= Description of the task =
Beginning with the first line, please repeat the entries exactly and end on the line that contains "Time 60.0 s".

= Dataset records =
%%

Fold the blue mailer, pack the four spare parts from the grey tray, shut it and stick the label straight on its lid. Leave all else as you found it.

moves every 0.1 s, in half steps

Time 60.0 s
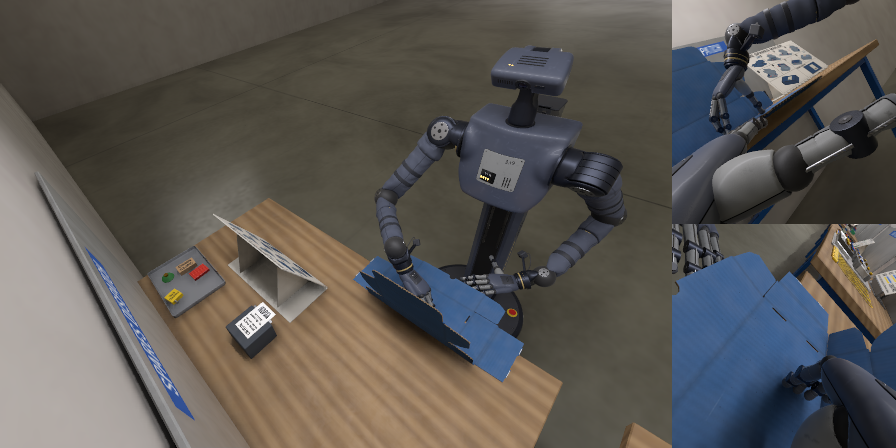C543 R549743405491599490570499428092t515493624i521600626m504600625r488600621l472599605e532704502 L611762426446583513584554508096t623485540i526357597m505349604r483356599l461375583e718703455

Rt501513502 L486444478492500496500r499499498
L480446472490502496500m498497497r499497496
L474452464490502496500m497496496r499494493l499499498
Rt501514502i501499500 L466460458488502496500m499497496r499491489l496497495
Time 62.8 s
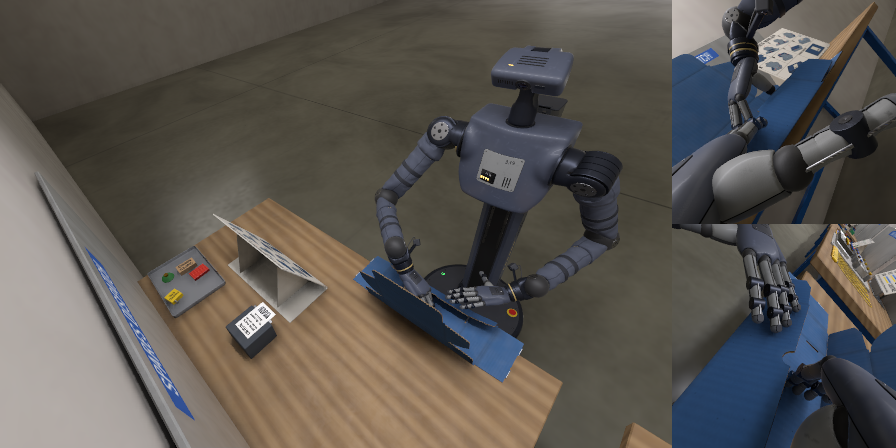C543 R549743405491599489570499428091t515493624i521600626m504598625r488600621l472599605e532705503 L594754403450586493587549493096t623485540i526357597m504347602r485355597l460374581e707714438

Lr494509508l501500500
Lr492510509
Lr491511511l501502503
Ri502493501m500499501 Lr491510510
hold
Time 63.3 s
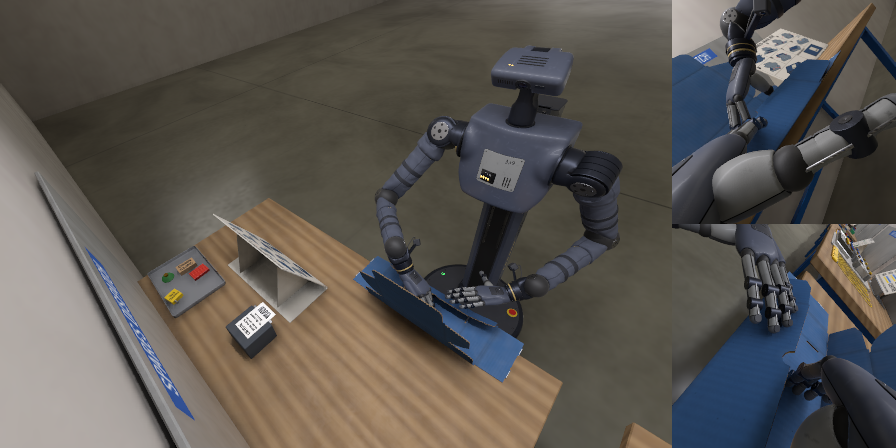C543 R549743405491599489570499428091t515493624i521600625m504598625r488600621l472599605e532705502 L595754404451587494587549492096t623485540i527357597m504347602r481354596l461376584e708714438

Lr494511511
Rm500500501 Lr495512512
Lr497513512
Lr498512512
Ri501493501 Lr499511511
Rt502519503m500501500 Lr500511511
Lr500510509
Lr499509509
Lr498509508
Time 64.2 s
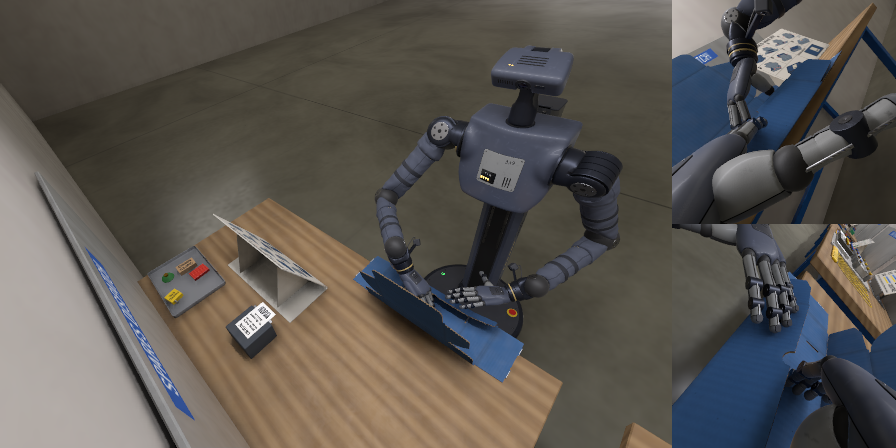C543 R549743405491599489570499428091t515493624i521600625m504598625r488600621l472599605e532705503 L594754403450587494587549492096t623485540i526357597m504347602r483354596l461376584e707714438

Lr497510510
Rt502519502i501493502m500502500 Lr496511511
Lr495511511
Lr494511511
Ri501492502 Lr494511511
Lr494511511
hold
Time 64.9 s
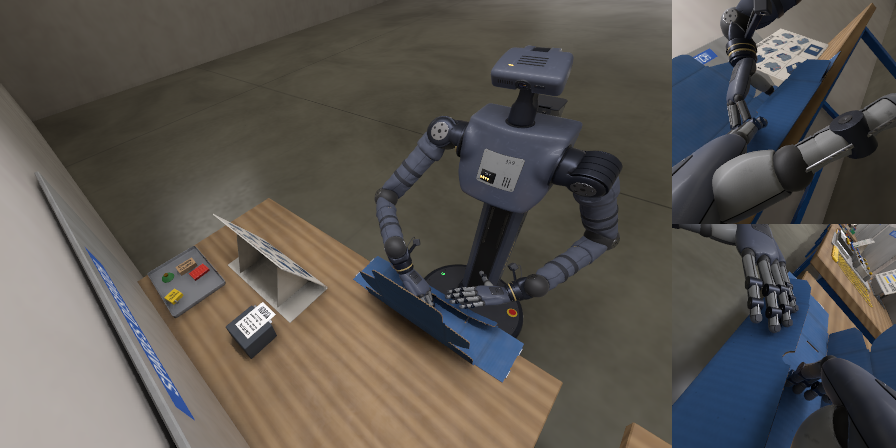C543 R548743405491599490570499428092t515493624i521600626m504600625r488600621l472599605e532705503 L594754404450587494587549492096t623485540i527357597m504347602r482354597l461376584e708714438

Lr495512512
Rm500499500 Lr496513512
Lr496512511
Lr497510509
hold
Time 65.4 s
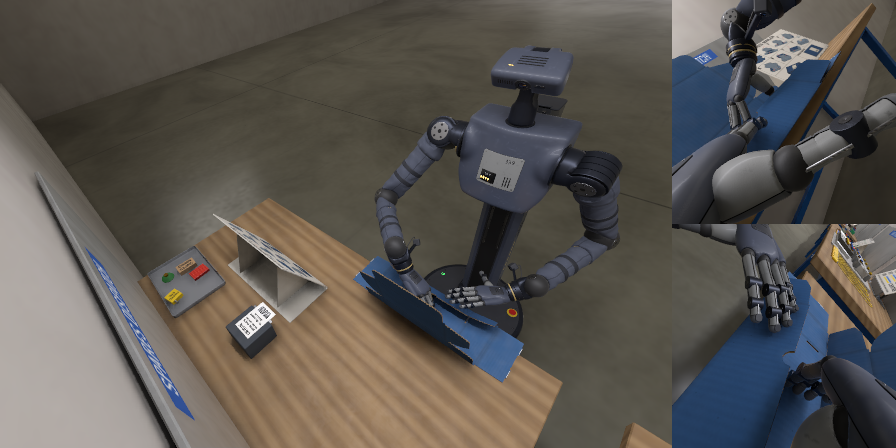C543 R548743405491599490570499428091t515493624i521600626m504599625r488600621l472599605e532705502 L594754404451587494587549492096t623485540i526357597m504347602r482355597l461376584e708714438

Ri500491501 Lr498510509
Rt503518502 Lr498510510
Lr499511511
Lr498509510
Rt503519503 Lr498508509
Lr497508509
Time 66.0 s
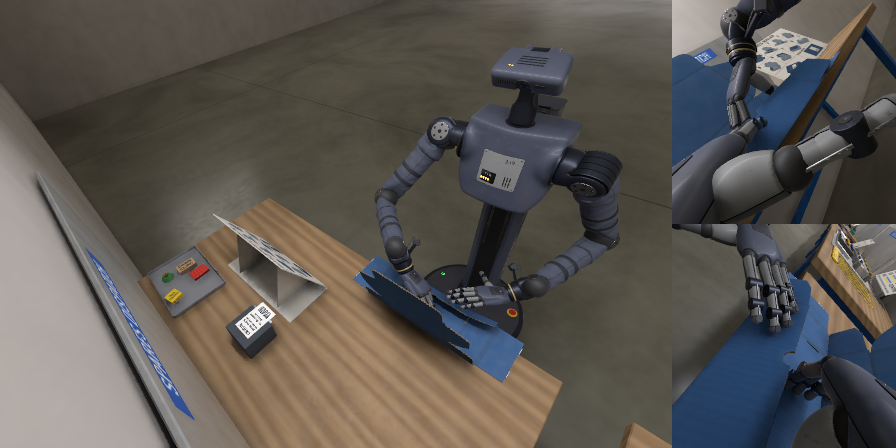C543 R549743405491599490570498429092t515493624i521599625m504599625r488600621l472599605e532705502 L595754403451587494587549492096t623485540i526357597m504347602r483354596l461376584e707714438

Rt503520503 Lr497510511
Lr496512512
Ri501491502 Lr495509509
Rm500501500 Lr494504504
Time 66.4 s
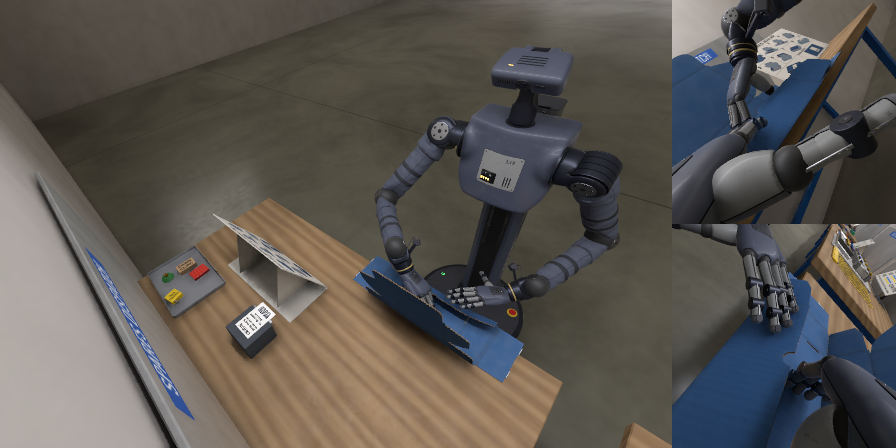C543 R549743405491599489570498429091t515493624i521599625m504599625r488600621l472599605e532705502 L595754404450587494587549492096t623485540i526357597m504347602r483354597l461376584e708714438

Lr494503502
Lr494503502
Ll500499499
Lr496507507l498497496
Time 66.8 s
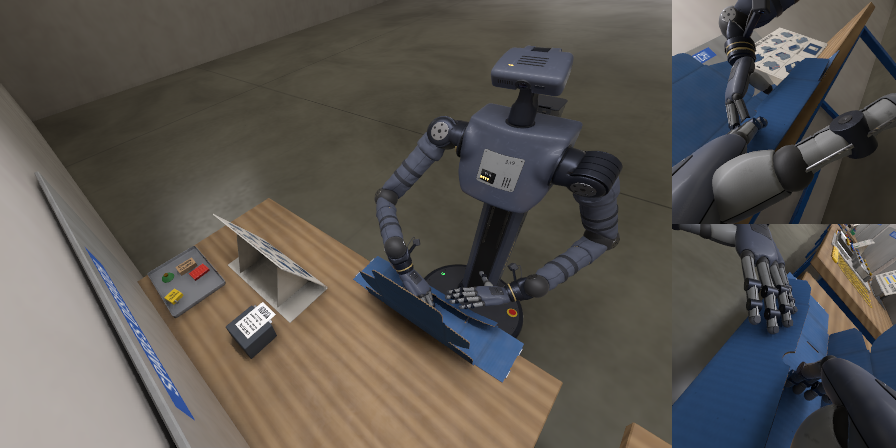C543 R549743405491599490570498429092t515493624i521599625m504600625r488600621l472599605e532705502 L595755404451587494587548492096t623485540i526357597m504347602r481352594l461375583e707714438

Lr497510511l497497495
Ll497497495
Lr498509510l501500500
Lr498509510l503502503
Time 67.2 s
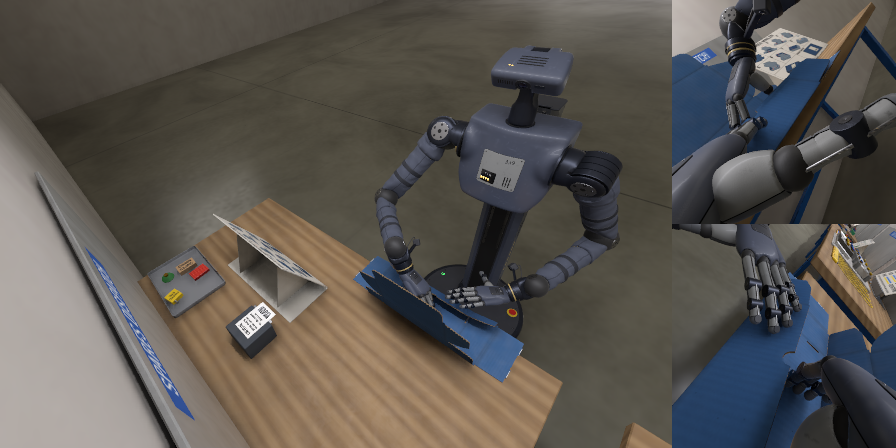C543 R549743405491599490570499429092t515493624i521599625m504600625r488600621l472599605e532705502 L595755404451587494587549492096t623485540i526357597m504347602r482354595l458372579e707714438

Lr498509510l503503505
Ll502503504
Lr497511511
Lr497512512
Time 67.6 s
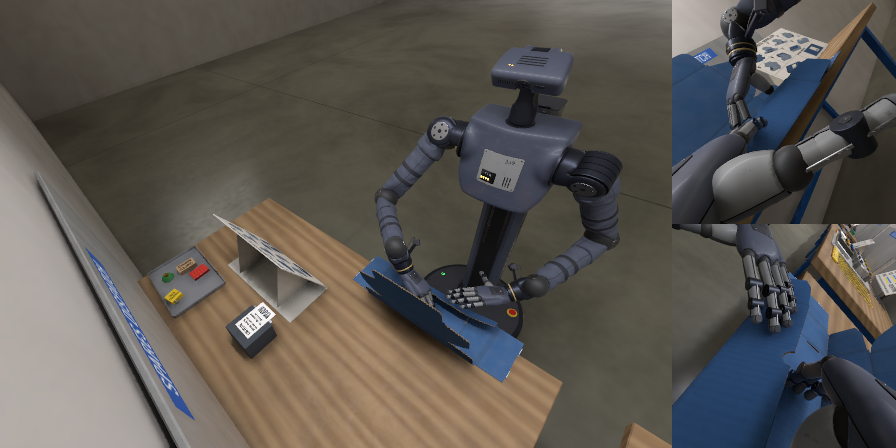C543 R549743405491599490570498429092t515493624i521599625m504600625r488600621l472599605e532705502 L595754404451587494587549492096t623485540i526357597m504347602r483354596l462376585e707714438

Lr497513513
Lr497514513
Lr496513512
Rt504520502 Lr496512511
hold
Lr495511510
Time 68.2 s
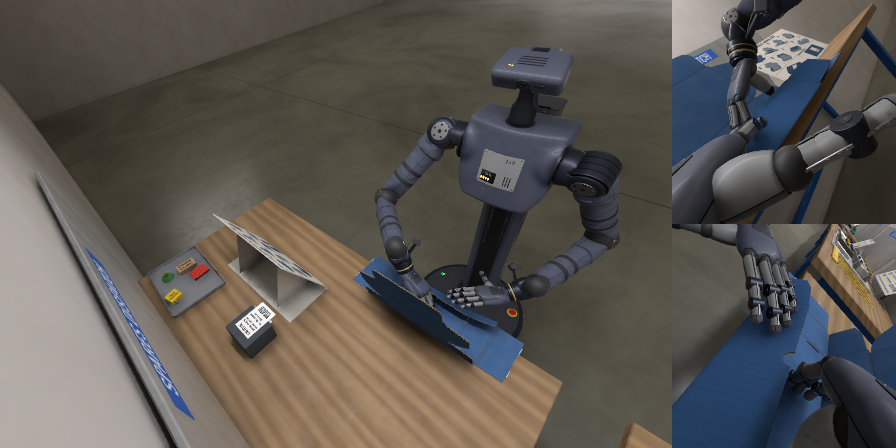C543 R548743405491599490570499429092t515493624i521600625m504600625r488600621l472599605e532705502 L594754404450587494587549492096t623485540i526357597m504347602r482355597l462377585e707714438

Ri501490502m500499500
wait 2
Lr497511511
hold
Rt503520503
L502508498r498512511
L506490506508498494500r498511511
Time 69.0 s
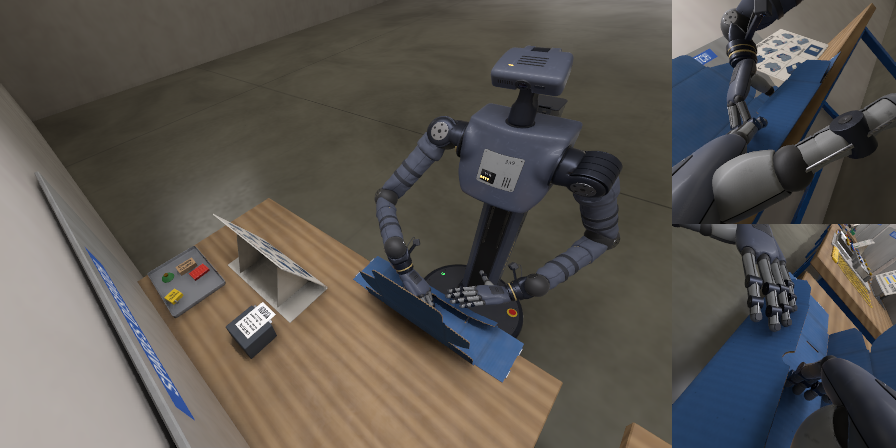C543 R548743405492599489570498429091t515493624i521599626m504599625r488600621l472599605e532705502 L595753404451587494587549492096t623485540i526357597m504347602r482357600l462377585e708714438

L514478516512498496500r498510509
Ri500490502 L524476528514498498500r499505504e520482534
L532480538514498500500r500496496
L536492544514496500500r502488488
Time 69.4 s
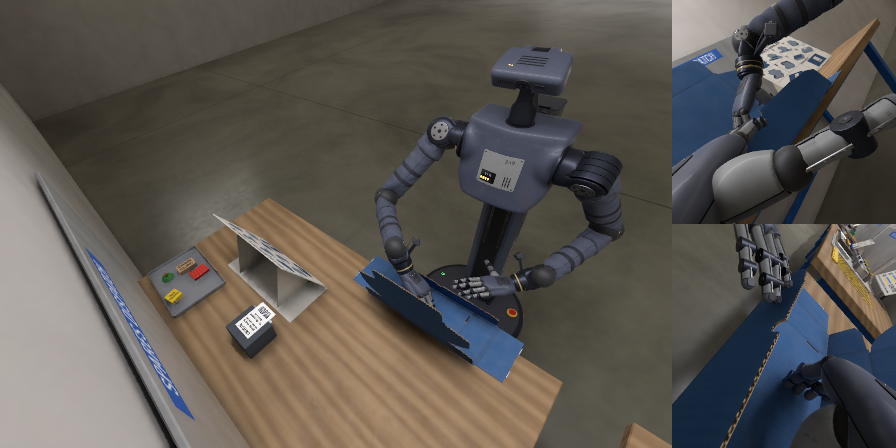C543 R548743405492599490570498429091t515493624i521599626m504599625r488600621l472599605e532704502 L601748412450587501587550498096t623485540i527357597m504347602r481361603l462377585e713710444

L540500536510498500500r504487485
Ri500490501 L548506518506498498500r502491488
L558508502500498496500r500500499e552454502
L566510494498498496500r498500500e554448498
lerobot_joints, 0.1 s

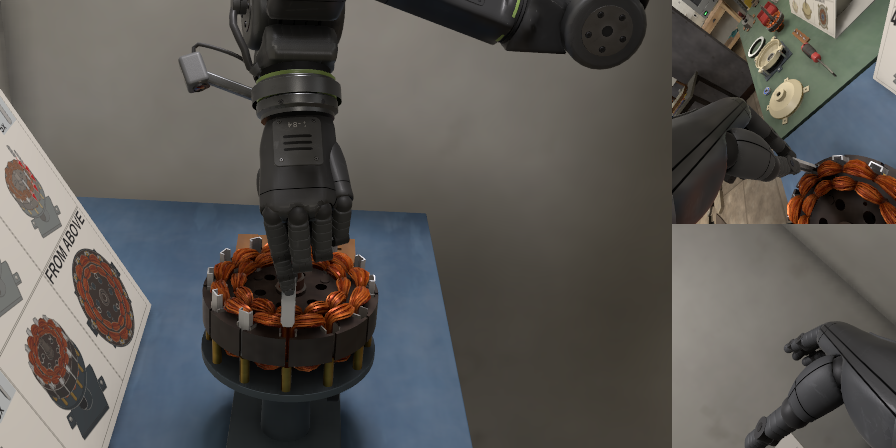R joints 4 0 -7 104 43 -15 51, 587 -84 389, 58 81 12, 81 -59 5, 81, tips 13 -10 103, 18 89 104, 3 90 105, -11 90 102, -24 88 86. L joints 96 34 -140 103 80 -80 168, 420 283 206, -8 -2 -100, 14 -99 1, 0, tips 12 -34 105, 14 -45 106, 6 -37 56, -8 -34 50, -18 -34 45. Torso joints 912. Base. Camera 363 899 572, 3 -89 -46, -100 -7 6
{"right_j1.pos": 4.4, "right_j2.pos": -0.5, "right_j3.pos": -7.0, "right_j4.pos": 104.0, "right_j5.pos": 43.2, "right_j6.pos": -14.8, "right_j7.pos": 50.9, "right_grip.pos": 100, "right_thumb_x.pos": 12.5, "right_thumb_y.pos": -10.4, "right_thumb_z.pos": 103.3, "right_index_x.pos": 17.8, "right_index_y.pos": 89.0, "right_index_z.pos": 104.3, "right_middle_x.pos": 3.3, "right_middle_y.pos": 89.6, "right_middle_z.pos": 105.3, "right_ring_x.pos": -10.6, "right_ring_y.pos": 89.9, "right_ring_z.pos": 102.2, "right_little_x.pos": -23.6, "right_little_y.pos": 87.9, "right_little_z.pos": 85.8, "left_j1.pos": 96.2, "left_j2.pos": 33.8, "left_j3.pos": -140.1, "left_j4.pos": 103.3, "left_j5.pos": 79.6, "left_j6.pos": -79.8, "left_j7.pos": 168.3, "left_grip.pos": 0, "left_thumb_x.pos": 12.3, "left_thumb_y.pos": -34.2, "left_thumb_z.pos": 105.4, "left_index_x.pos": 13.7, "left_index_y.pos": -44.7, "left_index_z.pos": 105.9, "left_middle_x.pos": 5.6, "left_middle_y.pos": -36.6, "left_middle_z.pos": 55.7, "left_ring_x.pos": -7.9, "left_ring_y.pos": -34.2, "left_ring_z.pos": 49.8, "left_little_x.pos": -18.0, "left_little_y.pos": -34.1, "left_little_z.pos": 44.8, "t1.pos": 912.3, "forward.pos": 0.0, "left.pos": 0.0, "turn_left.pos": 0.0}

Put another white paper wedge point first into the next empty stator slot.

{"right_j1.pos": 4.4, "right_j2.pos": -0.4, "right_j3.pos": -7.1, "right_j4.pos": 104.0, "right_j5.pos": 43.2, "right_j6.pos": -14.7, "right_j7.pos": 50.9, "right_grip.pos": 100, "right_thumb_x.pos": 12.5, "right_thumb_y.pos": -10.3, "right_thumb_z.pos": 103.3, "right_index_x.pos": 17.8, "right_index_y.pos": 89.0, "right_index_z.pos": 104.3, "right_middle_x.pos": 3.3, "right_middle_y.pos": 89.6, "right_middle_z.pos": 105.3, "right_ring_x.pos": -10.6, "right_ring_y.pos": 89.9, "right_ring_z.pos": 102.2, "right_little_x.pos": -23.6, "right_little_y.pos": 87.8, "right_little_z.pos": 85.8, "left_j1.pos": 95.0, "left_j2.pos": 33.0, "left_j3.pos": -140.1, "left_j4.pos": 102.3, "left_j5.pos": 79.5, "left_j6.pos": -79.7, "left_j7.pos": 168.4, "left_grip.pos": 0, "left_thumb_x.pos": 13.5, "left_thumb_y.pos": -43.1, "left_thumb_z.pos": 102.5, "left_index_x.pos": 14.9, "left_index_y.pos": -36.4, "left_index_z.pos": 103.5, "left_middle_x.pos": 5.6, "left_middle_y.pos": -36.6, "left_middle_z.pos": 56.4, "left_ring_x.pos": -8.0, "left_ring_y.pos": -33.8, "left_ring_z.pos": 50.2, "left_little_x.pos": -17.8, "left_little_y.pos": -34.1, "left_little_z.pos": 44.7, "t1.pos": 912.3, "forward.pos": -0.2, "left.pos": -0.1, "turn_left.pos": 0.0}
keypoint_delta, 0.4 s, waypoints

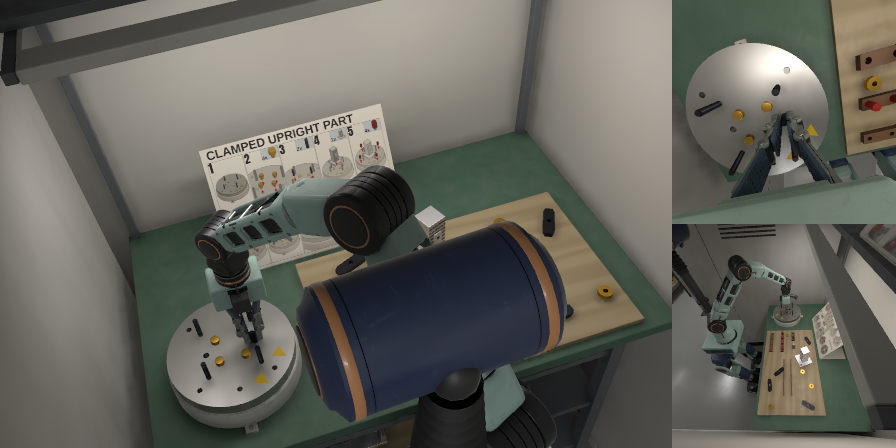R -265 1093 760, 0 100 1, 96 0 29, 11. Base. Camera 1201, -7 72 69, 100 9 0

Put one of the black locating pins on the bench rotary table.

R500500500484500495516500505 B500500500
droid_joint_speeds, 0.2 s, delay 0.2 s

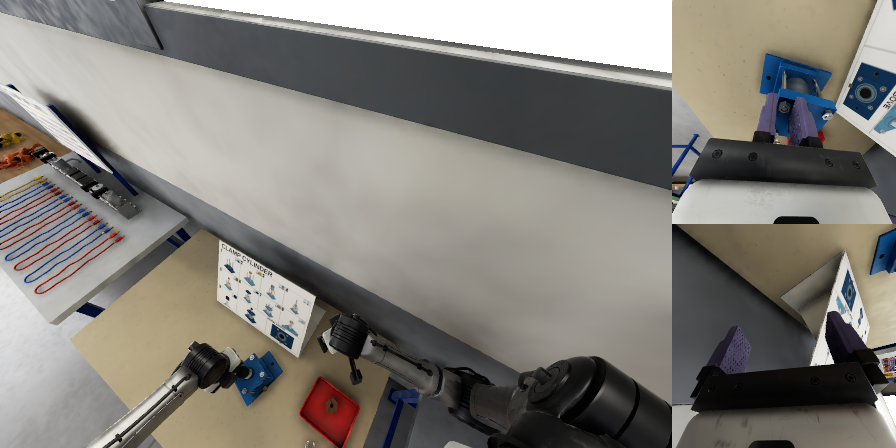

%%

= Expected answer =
Fold the blue mailer, pack the four spare parts from the grey tray, shut it and stick the label straight on its lid. Leave all else as you found it.

moves every 0.1 s, in half steps

Time 60.0 s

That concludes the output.